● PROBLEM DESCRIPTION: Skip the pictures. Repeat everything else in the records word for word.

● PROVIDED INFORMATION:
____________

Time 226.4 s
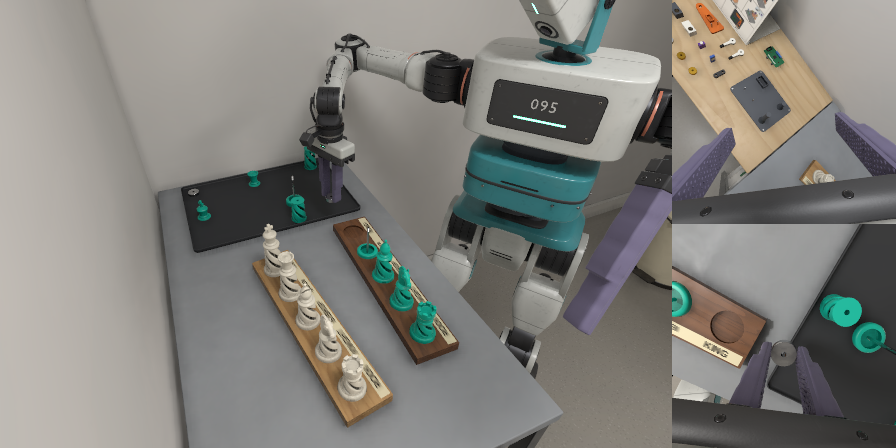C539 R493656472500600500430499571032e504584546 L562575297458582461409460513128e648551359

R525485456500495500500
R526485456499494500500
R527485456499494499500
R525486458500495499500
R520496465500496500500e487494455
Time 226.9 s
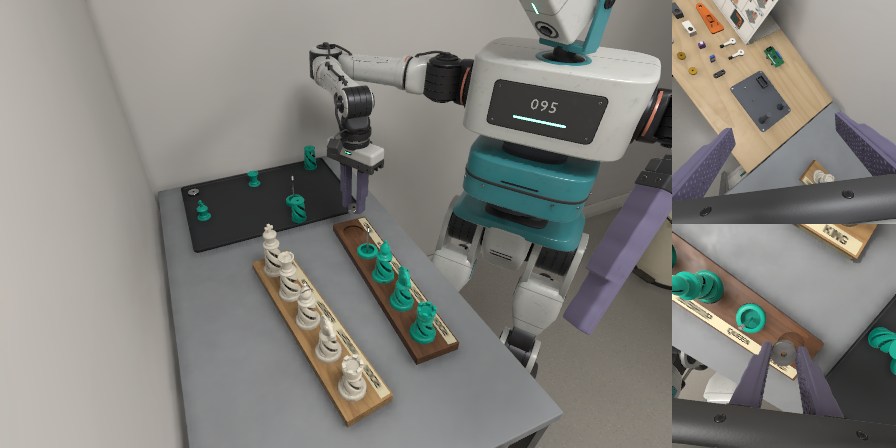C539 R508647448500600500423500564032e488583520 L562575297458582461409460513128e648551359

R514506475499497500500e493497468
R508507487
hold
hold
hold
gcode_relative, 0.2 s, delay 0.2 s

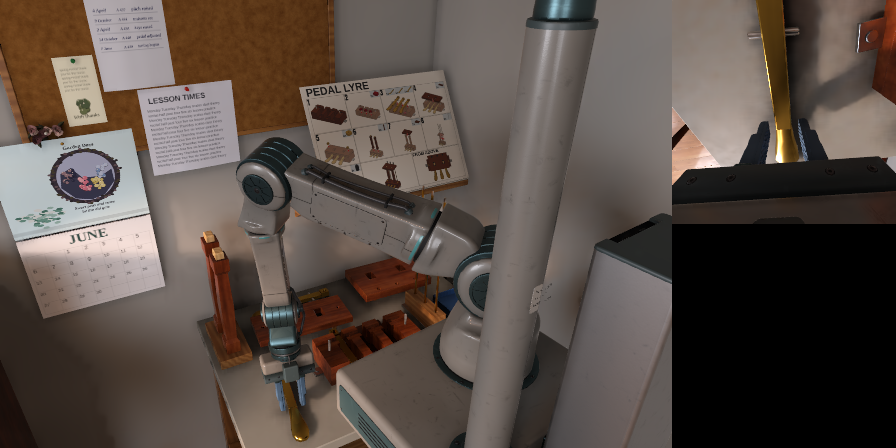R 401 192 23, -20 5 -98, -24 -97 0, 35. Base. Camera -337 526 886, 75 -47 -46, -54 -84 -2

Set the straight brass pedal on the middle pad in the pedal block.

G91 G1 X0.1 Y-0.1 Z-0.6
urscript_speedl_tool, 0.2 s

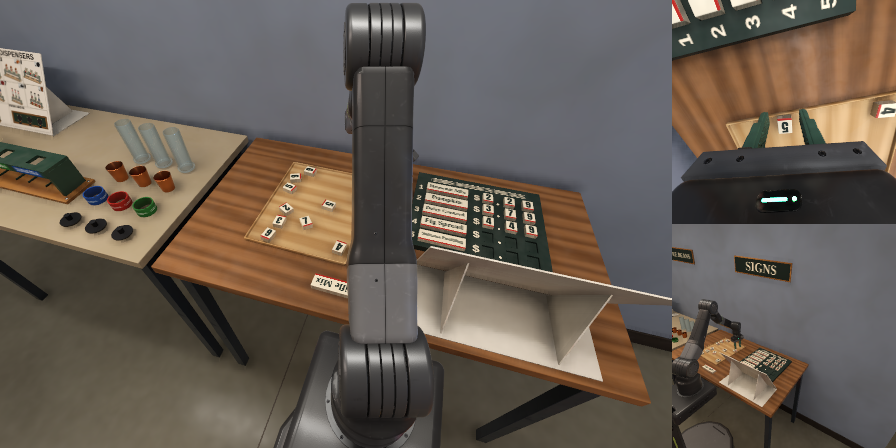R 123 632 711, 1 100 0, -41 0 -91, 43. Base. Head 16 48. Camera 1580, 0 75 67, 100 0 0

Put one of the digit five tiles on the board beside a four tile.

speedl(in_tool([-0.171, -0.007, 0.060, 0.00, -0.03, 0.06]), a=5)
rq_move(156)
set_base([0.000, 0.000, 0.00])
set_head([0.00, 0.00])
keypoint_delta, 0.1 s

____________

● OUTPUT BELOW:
Time 226.4 s
C539 R493656472500600500430499571032e504584546 L562575297458582461409460513128e648551359

R525485456500495500500
R526485456499494500500
R527485456499494499500
R525486458500495499500
R520496465500496500500e487494455
Time 226.9 s
C539 R508647448500600500423500564032e488583520 L562575297458582461409460513128e648551359

R514506475499497500500e493497468
R508507487
hold
hold
hold
gcode_relative, 0.2 s, delay 0.2 s

R 401 192 23, -20 5 -98, -24 -97 0, 35. Base. Camera -337 526 886, 75 -47 -46, -54 -84 -2

Set the straight brass pedal on the middle pad in the pedal block.

G91 G1 X0.1 Y-0.1 Z-0.6
urscript_speedl_tool, 0.2 s

R 123 632 711, 1 100 0, -41 0 -91, 43. Base. Head 16 48. Camera 1580, 0 75 67, 100 0 0

Put one of the digit five tiles on the board beside a four tile.

speedl(in_tool([-0.171, -0.007, 0.060, 0.00, -0.03, 0.06]), a=5)
rq_move(156)
set_base([0.000, 0.000, 0.00])
set_head([0.00, 0.00])
keypoint_delta, 0.1 s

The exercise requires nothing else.